A Federação Portuguesa de Futebol (FPF), dirigida por Silva Resende, era um punhado de curiosos. Os ‘infantes’, como ficaram conhecidos os jogadores portugueses, partiram para o México numa rocambolesca e sofrida peregrinação como penitentes em expiação dos pecados: o avião levou-os de Lisboa para Frankfurt, daqui para Dallas, de Dallas para a Cidade do México, depois para Monterrey e, finalmente, o Saltillo – onde chegaram após dia e meio de viagem. Foi aqui, num motel de estrada, o La Torre, fora da localidade, que a equipa ficou instalada para o estágio de preparação dos jogos. Os dirigentes da FFP ficaram confortavelmente alojados na Cidade do México, a mil quilómetros de distância da seleção.

O hotel era mau, o campo de treinos pior. Os jogadores revoltaram-se contra as condições deploráveis: exigiram um aumento da diária e dos prémios jogos – além de uma percentagem sobre as receitas de publicidade arrecadadas pela federação. Silva Resende não cede. A equipa entra em greve e recusa-se a treinar. Os jogadores divertem-se. Organizam festas no hotel. Acorrem as mulheres da cidade e arredores. Os rumores do escândalo chegam à Assembleia da República. Alguns partidos exigem o regresso a casa dos jogadores. O Presidente da República indigna-se com a triste figura dos jogadores portugueses – e pede-lhes bom senso.
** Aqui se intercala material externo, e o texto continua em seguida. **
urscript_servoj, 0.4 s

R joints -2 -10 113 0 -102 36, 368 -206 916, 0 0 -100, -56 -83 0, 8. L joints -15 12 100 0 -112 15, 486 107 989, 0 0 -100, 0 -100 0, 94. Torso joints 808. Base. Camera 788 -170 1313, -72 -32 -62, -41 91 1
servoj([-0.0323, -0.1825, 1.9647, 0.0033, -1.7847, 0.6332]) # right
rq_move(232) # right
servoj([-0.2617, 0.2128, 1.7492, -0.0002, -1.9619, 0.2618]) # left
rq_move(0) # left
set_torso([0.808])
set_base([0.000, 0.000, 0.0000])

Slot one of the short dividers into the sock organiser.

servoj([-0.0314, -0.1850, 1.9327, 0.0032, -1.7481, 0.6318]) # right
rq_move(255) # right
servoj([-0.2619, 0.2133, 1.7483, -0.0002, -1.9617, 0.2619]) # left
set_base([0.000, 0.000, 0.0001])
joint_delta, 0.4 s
 Dias depois, Portugal entrou em competição. Venceu a Inglaterra, por 1-0, com um golo Carlos Manuel. Sol de pouca dura. Perdeu com a Polónia (0-1) e com Marrocos (1-3). Os “infantes” regressaram a casa sem honra nem glória – e acusados por todos, exceto pelas ‘chicas’ de Saltillo.
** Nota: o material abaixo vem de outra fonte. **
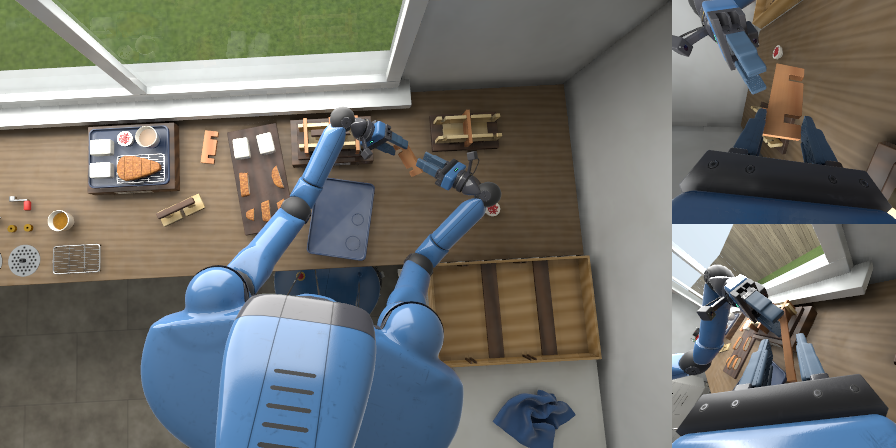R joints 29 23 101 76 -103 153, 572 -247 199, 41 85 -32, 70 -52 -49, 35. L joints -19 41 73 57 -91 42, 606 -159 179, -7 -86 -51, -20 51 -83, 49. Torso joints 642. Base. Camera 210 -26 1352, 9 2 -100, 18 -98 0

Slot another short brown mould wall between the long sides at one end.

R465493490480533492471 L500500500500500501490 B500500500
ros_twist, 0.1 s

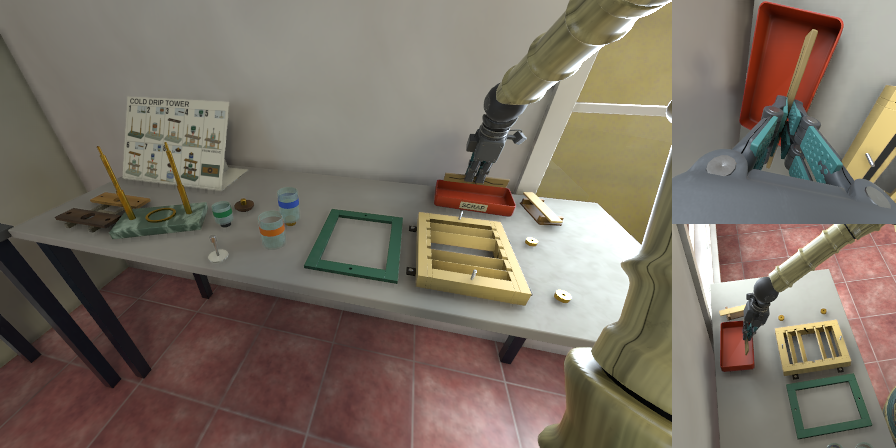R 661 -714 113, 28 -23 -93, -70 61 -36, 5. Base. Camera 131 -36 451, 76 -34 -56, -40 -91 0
Só 16 anos depois, em 2002, Portugal será apurado para a fase final de um Mundial, na Coreia. A seleção, treinada por Humberto Coelho, tinha brilhado no Europeu de 2000 – onde só caiu perante a França. Esperava-se tudo desta equipa treinada por António Oliveira no Mundial. Até porque a fase de qualificação correu exemplarmente: sete vitórias, três empates e o primeiro lugar no grupo. Mas o estágio em Macau foi um erro, por causa do clima. Os jogadores chegaram derreados à Coreia. Figo não estava bem. Ninguém estava bem. No último jogo, contra a Coreia, Portugal só dependia da vitória para seguir em frente. Mas João Pinto foi expulso e reagiu com um soco na barriga do árbitro. Perdemos por 1 a 0. A seleção voltou a casa, outra vez, vergada sob o peso da vergonha.

Melhor, muito melhor foi a participação no Mundial de 2006, na Alemanha. A seleção, orientada por Scollari, chegou às meias-finais: caiu frente à vice-campeã, França, por culpa de uma grande penalidade cobrada por Zidane a castigar uma falta cometida por Ricardo Carvalho sobre Thierry Henry. Em 2010, na África do Sul, a seleção portuguesa, treinada por Carlos Queirós, não conseguiu melhor do que atingir as meias-finais:  perdemos frente a Espanha com um golo de David Villa. Quatro anos depois, no Brasil, a seleção, de Paulo Bento, foi uma desilusão: perdeu com a Alemanha (0-4), empatou com os Estados Unidos (2-2), venceu o Gana (2-1) e não passou da fase de grupos. Na Rússia, em 2018, já com Fernando Santos, a seleção não foi além dos oitavos de final: perdeu com o Uruguai, por 2-1, com dois golos de Cavani. Santos levou muito tempo a trocar o posicionamento de Bernardo Silva. Quando finalmente o tirou da linha e o colocou no centro – Bernardo Silva abriu o livro e empurrou Portugal para a melhor exibição no Mundial. Mas já era tarde. Como seria se tivesse mudado de posição mais cedo?